Do you find yourself thinking: “I just want to do ‘my work.’ I don’t want to have to worry about the business part. I’m a (fill in the blank). I’m not into marketing, and I don’t like sales. I just want to do ‘my work.’” Sound familiar?
This is a common attitude of service providers, particularly helping, healing folks, who went into the area of expertise they have because they want to help others. And that’s just what they want to do—help others through their chosen modality. And that’s what their training and certification programs taught them to do—help others with their chosen modality or modalities.

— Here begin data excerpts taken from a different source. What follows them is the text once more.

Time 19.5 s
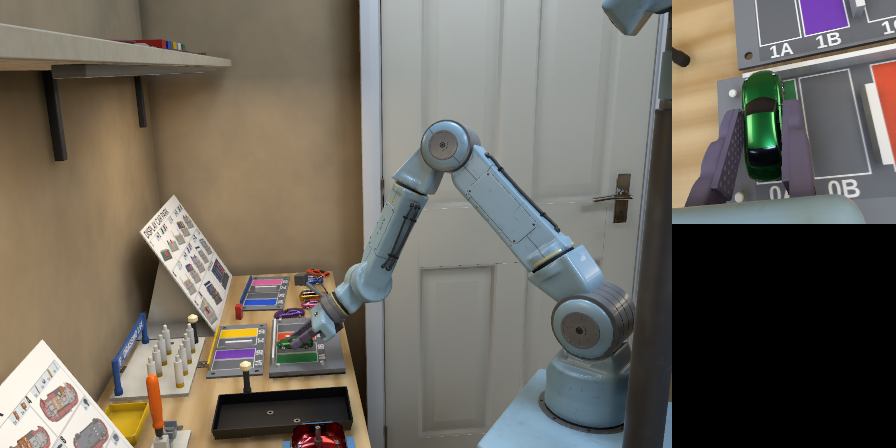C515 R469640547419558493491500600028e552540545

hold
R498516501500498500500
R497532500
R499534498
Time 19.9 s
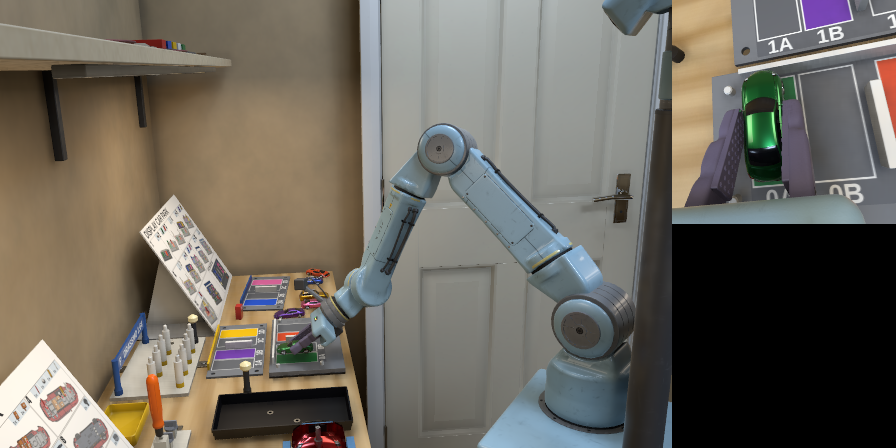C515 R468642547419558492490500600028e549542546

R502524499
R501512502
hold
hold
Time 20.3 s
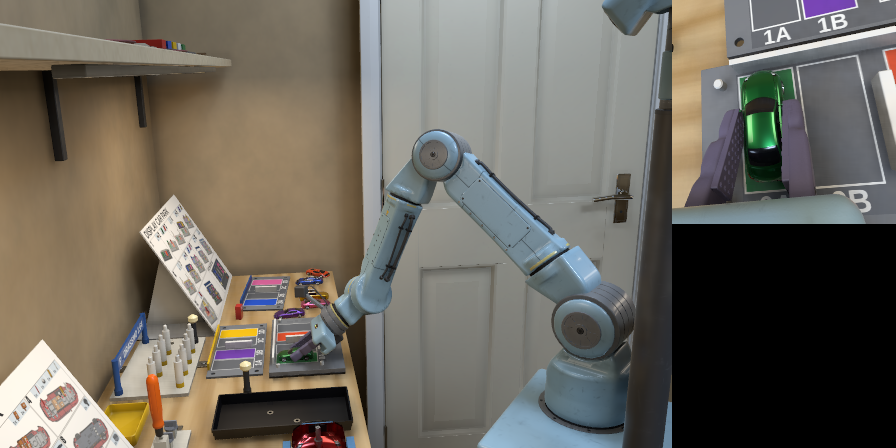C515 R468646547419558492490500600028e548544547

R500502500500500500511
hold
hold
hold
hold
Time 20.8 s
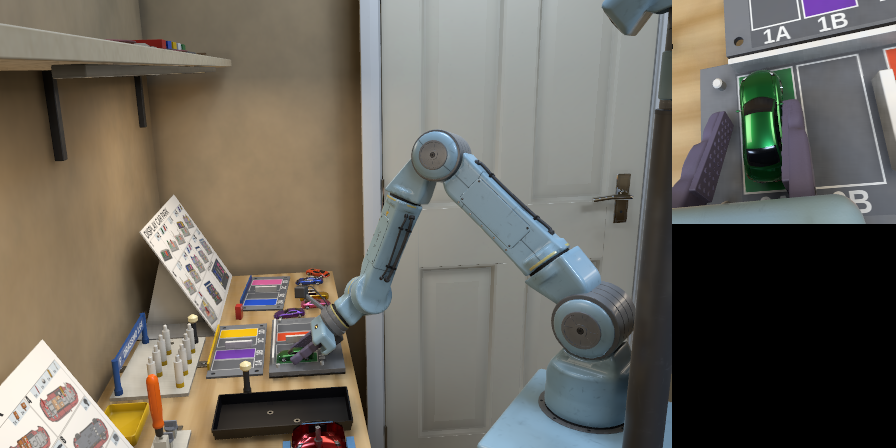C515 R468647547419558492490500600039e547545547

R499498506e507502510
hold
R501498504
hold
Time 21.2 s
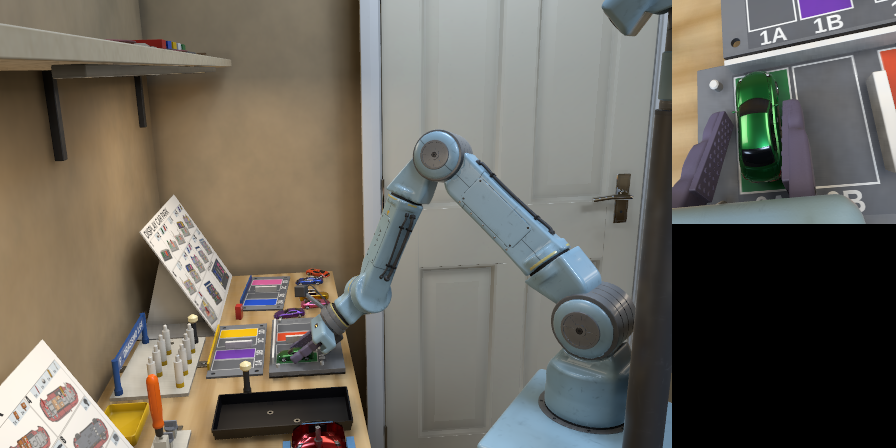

If “your work” is something that you can find a job doing, then you are fine. Because when you get a job doing “your work,” someone else is doing the business part. Someone else creates the structure, enrolls the clients, manages the money and the taxes, provides the infrastructure, and takes most of the risk.
In exchange for that support, you earn far less when you work for someone else than you would working for yourself. But then, you need to do that business part.
And the trouble is, for most transformational practitioners and teachers, there aren’t many if any jobs available for your doing your work. You are on the leading-edge. You are creating a New World. You are on the forefront of change. You are a Visionary in many ways.
Thinking “I just want to do my work” is a holdover from school. When you’re in school, you are taught to just “do your work.” Your assignments are given to you, your teachers grade you, what you are to learn is clear, and you just need to “do your work.”
This conditioning is designed to create workers. It’s not designed to create entrepreneurs or business owners. That’s why so many entrepreneurs don’t do well in school or may not even finish school—they don’t want other people telling them what to do.
Workers rely on others to create the vision and the structure for implementing it.
You CAN beat your conditioning once you recognize it for what it is. If you continue to think “that’s just the way I am,” then you can’t change it. But it’s not the way you are—it’s the way you were taught to be.
Having said that, it is also true that not everyone is cut out to be an entrepreneur or a small business owner. Some people are better suited for working for someone else.
You have got to be honest with yourself. I see many people with the attitude of a worker wishing they had a business, and putting themselves in the position of needing their practice or their business to provide for them. And then they struggle, and live out a money story of not enough.
They just “want to do their work”—and they think someone should pay them for that—just because they are good at it. This is magical thinking—and not the helpful kind of magic. It’s an aspect of the Child archetype that wishes someone else would just take care of the issues you don’t want to deal with.
I’ve had these thoughts and feelings myself, so I really understand this point of view. And it’s insidious because it perpetuates a disempowered state—one in which you are dependent on others, but you are not actually getting the support that you need.
It takes a certain kind of maturity to step out of this dependent, conditioned thinking, into taking command of your life and your business. It’s not for everyone.
Is it for you? Because to have a successful, lucrative, impactful, soul-inspired business, you need to engage in the fundamentals of business, not just delivering your service.
But I want to emphasize that this, too, can become exciting, interesting, and even fun! You do not need to suffer when you have the right attitude.
Once you make a decision to think differently, your whole perception can change. I’ve seen it over and over again in my clients as they have come to understand that marketing is about community outreach, and sales are about making invitations. And without these two, they cannot provide their service, and so cannot help many people, if anyone.